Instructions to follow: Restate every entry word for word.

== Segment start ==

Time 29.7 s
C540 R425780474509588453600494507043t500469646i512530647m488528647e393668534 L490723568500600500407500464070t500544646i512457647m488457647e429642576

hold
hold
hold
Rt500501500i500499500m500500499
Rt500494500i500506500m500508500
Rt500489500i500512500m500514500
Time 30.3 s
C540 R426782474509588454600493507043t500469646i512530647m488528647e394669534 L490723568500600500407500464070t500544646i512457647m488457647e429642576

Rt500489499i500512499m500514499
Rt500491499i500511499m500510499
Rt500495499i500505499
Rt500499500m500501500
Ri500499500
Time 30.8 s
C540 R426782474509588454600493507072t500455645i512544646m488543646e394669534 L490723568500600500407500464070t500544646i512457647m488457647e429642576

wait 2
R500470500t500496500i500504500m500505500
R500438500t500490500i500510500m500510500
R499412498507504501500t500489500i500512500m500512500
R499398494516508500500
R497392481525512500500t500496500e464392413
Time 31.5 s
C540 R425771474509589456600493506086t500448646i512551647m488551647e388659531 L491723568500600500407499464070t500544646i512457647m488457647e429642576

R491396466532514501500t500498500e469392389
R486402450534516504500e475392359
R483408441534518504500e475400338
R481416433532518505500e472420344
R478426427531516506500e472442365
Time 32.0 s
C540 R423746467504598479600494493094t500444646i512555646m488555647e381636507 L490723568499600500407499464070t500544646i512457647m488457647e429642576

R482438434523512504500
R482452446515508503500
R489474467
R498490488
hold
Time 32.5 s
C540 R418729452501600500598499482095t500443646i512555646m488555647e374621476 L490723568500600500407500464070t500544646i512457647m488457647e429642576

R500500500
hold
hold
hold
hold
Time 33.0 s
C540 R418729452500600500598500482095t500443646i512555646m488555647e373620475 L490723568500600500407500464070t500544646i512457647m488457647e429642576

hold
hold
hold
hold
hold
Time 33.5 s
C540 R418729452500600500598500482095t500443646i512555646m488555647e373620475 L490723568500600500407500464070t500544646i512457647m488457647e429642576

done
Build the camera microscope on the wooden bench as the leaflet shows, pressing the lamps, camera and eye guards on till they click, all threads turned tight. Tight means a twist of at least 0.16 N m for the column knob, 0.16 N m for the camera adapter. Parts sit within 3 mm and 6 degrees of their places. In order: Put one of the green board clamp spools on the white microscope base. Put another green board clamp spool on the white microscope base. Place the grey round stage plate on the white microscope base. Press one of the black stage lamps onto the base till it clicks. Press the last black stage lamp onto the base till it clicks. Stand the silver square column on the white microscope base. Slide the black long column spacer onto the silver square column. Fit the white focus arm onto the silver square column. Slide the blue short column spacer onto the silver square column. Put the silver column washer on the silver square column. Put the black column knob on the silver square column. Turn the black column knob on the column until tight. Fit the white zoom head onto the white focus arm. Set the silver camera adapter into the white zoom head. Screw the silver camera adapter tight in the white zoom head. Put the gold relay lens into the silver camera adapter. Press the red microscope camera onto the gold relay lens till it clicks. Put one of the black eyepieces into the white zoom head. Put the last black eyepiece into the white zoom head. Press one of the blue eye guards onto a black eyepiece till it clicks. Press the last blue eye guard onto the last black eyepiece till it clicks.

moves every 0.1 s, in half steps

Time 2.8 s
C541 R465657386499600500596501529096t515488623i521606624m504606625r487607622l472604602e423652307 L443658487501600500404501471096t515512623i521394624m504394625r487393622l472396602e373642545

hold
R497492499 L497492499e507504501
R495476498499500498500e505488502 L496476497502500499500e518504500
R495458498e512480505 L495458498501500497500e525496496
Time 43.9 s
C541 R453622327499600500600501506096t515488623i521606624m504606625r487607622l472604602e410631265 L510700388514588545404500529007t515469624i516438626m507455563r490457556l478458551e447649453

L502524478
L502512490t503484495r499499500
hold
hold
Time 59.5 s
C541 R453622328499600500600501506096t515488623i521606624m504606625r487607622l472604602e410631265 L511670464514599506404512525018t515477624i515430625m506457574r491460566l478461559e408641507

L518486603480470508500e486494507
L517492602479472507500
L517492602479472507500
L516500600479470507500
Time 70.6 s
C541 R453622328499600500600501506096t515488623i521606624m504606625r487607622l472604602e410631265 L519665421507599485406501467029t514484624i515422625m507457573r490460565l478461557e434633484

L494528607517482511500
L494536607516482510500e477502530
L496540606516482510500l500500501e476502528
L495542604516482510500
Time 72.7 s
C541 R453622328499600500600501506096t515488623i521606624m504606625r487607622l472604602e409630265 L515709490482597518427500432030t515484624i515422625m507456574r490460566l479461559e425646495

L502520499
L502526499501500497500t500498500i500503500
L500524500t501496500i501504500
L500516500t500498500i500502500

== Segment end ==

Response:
Time 29.7 s
C540 R425780474509588453600494507043t500469646i512530647m488528647e393668534 L490723568500600500407500464070t500544646i512457647m488457647e429642576

hold
hold
hold
Rt500501500i500499500m500500499
Rt500494500i500506500m500508500
Rt500489500i500512500m500514500
Time 30.3 s
C540 R426782474509588454600493507043t500469646i512530647m488528647e394669534 L490723568500600500407500464070t500544646i512457647m488457647e429642576

Rt500489499i500512499m500514499
Rt500491499i500511499m500510499
Rt500495499i500505499
Rt500499500m500501500
Ri500499500
Time 30.8 s
C540 R426782474509588454600493507072t500455645i512544646m488543646e394669534 L490723568500600500407500464070t500544646i512457647m488457647e429642576

wait 2
R500470500t500496500i500504500m500505500
R500438500t500490500i500510500m500510500
R499412498507504501500t500489500i500512500m500512500
R499398494516508500500
R497392481525512500500t500496500e464392413
Time 31.5 s
C540 R425771474509589456600493506086t500448646i512551647m488551647e388659531 L491723568500600500407499464070t500544646i512457647m488457647e429642576

R491396466532514501500t500498500e469392389
R486402450534516504500e475392359
R483408441534518504500e475400338
R481416433532518505500e472420344
R478426427531516506500e472442365
Time 32.0 s
C540 R423746467504598479600494493094t500444646i512555646m488555647e381636507 L490723568499600500407499464070t500544646i512457647m488457647e429642576

R482438434523512504500
R482452446515508503500
R489474467
R498490488
hold
Time 32.5 s
C540 R418729452501600500598499482095t500443646i512555646m488555647e374621476 L490723568500600500407500464070t500544646i512457647m488457647e429642576

R500500500
hold
hold
hold
hold
Time 33.0 s
C540 R418729452500600500598500482095t500443646i512555646m488555647e373620475 L490723568500600500407500464070t500544646i512457647m488457647e429642576

hold
hold
hold
hold
hold
Time 33.5 s
C540 R418729452500600500598500482095t500443646i512555646m488555647e373620475 L490723568500600500407500464070t500544646i512457647m488457647e429642576

done
Build the camera microscope on the wooden bench as the leaflet shows, pressing the lamps, camera and eye guards on till they click, all threads turned tight. Tight means a twist of at least 0.16 N m for the column knob, 0.16 N m for the camera adapter. Parts sit within 3 mm and 6 degrees of their places. In order: Put one of the green board clamp spools on the white microscope base. Put another green board clamp spool on the white microscope base. Place the grey round stage plate on the white microscope base. Press one of the black stage lamps onto the base till it clicks. Press the last black stage lamp onto the base till it clicks. Stand the silver square column on the white microscope base. Slide the black long column spacer onto the silver square column. Fit the white focus arm onto the silver square column. Slide the blue short column spacer onto the silver square column. Put the silver column washer on the silver square column. Put the black column knob on the silver square column. Turn the black column knob on the column until tight. Fit the white zoom head onto the white focus arm. Set the silver camera adapter into the white zoom head. Screw the silver camera adapter tight in the white zoom head. Put the gold relay lens into the silver camera adapter. Press the red microscope camera onto the gold relay lens till it clicks. Put one of the black eyepieces into the white zoom head. Put the last black eyepiece into the white zoom head. Press one of the blue eye guards onto a black eyepiece till it clicks. Press the last blue eye guard onto the last black eyepiece till it clicks.

moves every 0.1 s, in half steps

Time 2.8 s
C541 R465657386499600500596501529096t515488623i521606624m504606625r487607622l472604602e423652307 L443658487501600500404501471096t515512623i521394624m504394625r487393622l472396602e373642545

hold
R497492499 L497492499e507504501
R495476498499500498500e505488502 L496476497502500499500e518504500
R495458498e512480505 L495458498501500497500e525496496
Time 43.9 s
C541 R453622327499600500600501506096t515488623i521606624m504606625r487607622l472604602e410631265 L510700388514588545404500529007t515469624i516438626m507455563r490457556l478458551e447649453

L502524478
L502512490t503484495r499499500
hold
hold
Time 59.5 s
C541 R453622328499600500600501506096t515488623i521606624m504606625r487607622l472604602e410631265 L511670464514599506404512525018t515477624i515430625m506457574r491460566l478461559e408641507

L518486603480470508500e486494507
L517492602479472507500
L517492602479472507500
L516500600479470507500
Time 70.6 s
C541 R453622328499600500600501506096t515488623i521606624m504606625r487607622l472604602e410631265 L519665421507599485406501467029t514484624i515422625m507457573r490460565l478461557e434633484

L494528607517482511500
L494536607516482510500e477502530
L496540606516482510500l500500501e476502528
L495542604516482510500
Time 72.7 s
C541 R453622328499600500600501506096t515488623i521606624m504606625r487607622l472604602e409630265 L515709490482597518427500432030t515484624i515422625m507456574r490460566l479461559e425646495

L502520499
L502526499501500497500t500498500i500503500
L500524500t501496500i501504500
L500516500t500498500i500502500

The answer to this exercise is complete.